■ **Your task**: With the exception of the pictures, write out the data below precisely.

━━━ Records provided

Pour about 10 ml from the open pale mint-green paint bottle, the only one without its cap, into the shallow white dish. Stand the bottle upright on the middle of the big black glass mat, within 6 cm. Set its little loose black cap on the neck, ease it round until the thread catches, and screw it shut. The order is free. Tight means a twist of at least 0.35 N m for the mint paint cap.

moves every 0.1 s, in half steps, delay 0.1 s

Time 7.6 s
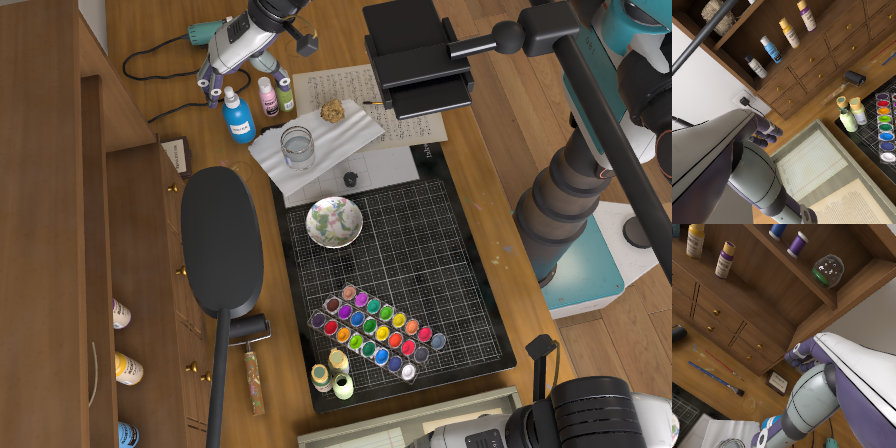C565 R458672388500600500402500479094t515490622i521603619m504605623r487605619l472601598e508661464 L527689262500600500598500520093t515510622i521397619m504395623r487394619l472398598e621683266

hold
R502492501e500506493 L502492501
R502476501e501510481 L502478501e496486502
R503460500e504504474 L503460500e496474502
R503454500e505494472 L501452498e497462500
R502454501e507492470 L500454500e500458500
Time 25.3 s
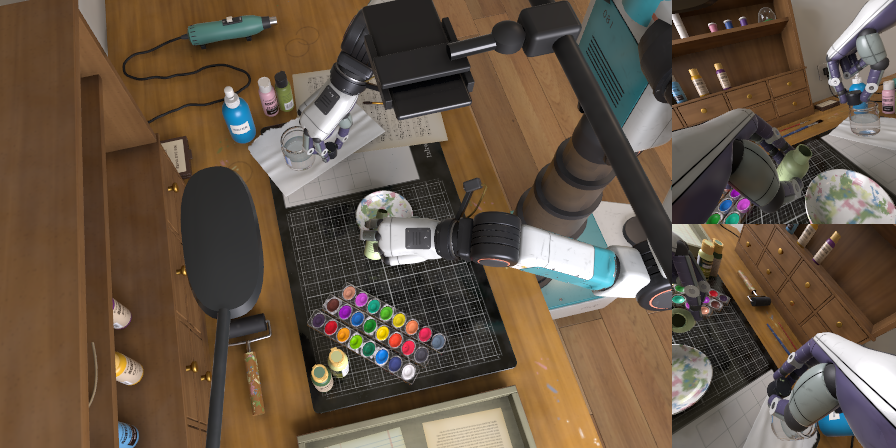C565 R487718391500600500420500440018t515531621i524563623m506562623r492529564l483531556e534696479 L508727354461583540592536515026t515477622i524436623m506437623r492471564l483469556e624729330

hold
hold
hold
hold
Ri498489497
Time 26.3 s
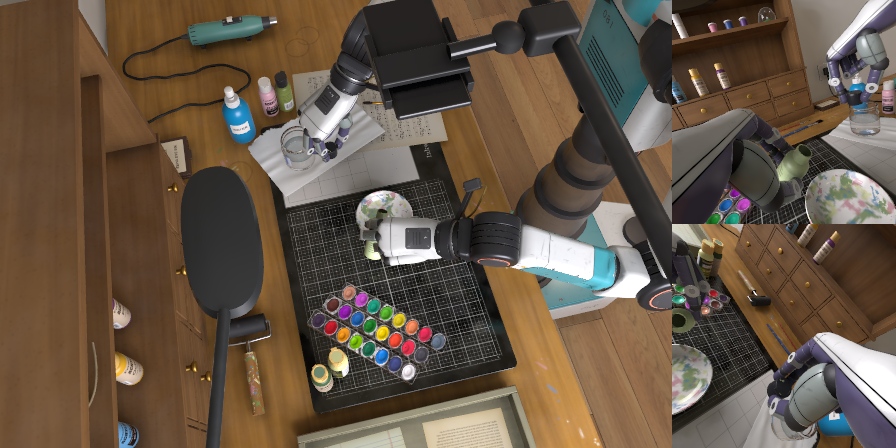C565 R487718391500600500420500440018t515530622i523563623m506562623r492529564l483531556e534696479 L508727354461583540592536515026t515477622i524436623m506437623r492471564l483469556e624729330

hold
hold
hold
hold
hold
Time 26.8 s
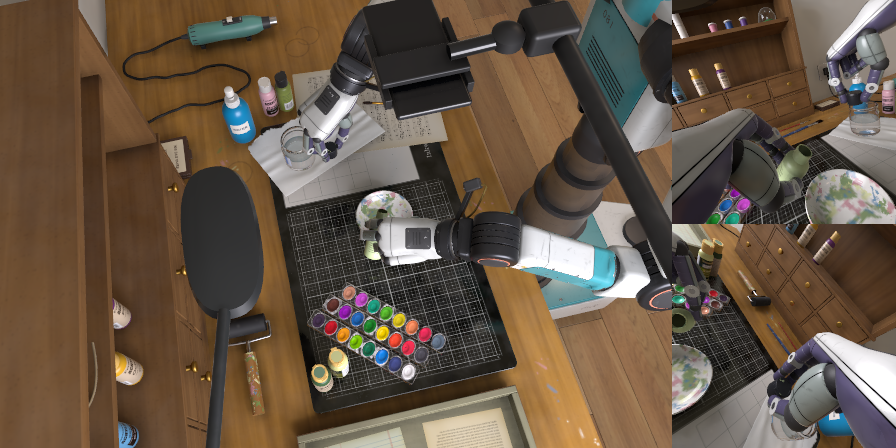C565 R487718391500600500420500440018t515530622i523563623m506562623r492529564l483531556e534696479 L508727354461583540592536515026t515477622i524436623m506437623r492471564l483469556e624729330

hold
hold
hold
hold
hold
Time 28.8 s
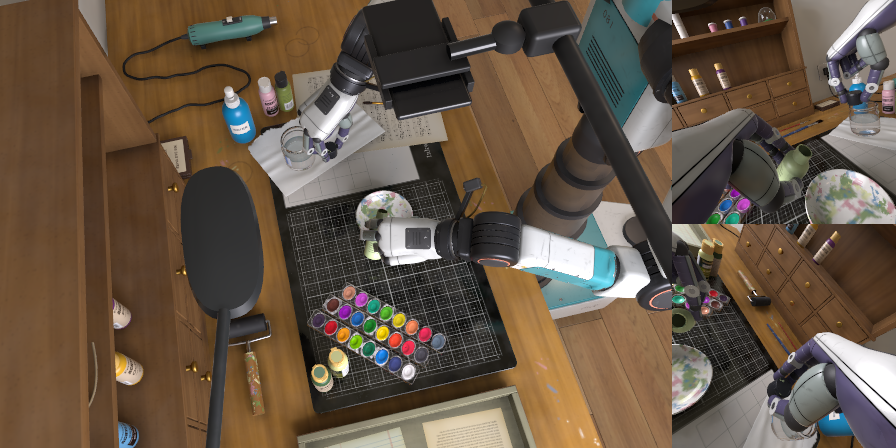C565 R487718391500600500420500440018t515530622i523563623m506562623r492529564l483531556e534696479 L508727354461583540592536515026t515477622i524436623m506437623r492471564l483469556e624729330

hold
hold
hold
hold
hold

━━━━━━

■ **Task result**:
Pour about 10 ml from the open pale mint-green paint bottle, the only one without its cap, into the shallow white dish. Stand the bottle upright on the middle of the big black glass mat, within 6 cm. Set its little loose black cap on the neck, ease it round until the thread catches, and screw it shut. The order is free. Tight means a twist of at least 0.35 N m for the mint paint cap.

moves every 0.1 s, in half steps, delay 0.1 s

Time 7.6 s
C565 R458672388500600500402500479094t515490622i521603619m504605623r487605619l472601598e508661464 L527689262500600500598500520093t515510622i521397619m504395623r487394619l472398598e621683266

hold
R502492501e500506493 L502492501
R502476501e501510481 L502478501e496486502
R503460500e504504474 L503460500e496474502
R503454500e505494472 L501452498e497462500
R502454501e507492470 L500454500e500458500
Time 25.3 s
C565 R487718391500600500420500440018t515531621i524563623m506562623r492529564l483531556e534696479 L508727354461583540592536515026t515477622i524436623m506437623r492471564l483469556e624729330

hold
hold
hold
hold
Ri498489497
Time 26.3 s
C565 R487718391500600500420500440018t515530622i523563623m506562623r492529564l483531556e534696479 L508727354461583540592536515026t515477622i524436623m506437623r492471564l483469556e624729330

hold
hold
hold
hold
hold
Time 26.8 s
C565 R487718391500600500420500440018t515530622i523563623m506562623r492529564l483531556e534696479 L508727354461583540592536515026t515477622i524436623m506437623r492471564l483469556e624729330

hold
hold
hold
hold
hold
Time 28.8 s
C565 R487718391500600500420500440018t515530622i523563623m506562623r492529564l483531556e534696479 L508727354461583540592536515026t515477622i524436623m506437623r492471564l483469556e624729330

hold
hold
hold
hold
hold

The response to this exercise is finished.